DeepSeek-OCR Compression Meets Energy Search: Rust Implementation in ArrowSpace v0.18.0

TLDR; arrowspace now speaks the language of energy fields, leaves behind cosine distance usage.

In this post, I demonstrate how DeepSeek's optical compression approach—treating rendered text as a visual medium—has been replicated in Rust using `burn.dev`, and how this compression primitive unlocks a new search paradigm in arrowspace v0.18.0: energy-informed retrieval that moves decisively beyond cosine similarity.

You can find arrowspace in the:

Why Optical Compression Matters

Large language models choke on long contexts. Processing thousands of text tokens is computationally expensive and architecturally constraining. DeepSeek-OCR introduced a radical alternative: render text as images and compress those images into compact vision tokens.

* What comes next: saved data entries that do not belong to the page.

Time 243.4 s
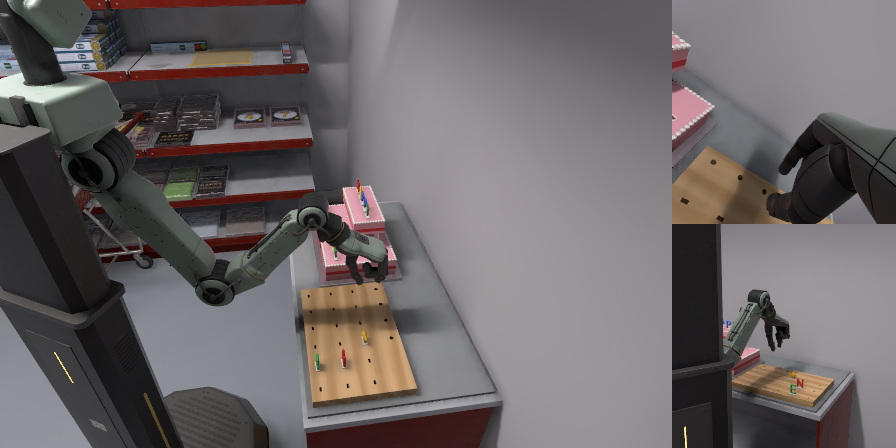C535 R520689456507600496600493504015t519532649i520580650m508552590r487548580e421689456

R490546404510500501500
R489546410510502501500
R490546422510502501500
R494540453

The core insight is elegant: text-as-image is a lossy compression medium that preserves semantic structure while dramatically reducing token count. At 10× compression, the system achieves 97% OCR decoding precision—viable for production retrieval and reasoning tasks.

The Compression Pipeline

The optical embeddings pipeline combines two vision encoders with a convolutional compressor:

  1. SAM-base (80M parameters): Window attention for efficient local feature extraction with 16× spatial compression via stride-2 convolutions
  2. CLIP-large (300M parameters): Global attention for semantic understanding across the entire visual field
  3. Projector: MLP that fuses SAM and CLIP representations into a unified embedding space

The result: 1000 text words compress into ~100 vision tokens—a 10× reduction that enables efficient long-context processing.

Rust Implementation with Burn

The Rust implementation replicates the DeepEncoder architecture using burn.dev, a modular deep learning framework with first-class support for multiple backends (WGPU, CUDA, NdArray).

Configuration and Resolution Modes

The system supports five resolution modes optimized for different compression targets:

pub enum ResolutionMode {
    Tiny, // 512×512 → 64 tokens (ultra-fast)
    Small, // 640×640 → 100 tokens (balanced)
    Base, // 1024×1024 → 256 tokens (default 10× target)
    Large, // 1280×1280 → 400 tokens (high-precision)
    Gundam, // Dynamic crops → ~800 tokens (complex documents)
}

impl ResolutionMode {
    pub fn num_tokens(&self) -> usize {
    match self {
    ResolutionMode::Tiny => 64,
    ResolutionMode::Base => 256,
    ResolutionMode::Large => 400,
    // ...
}

Resolution configuration directly controls the compression ratio—higher resolutions preserve more detail at the cost of larger token budgets.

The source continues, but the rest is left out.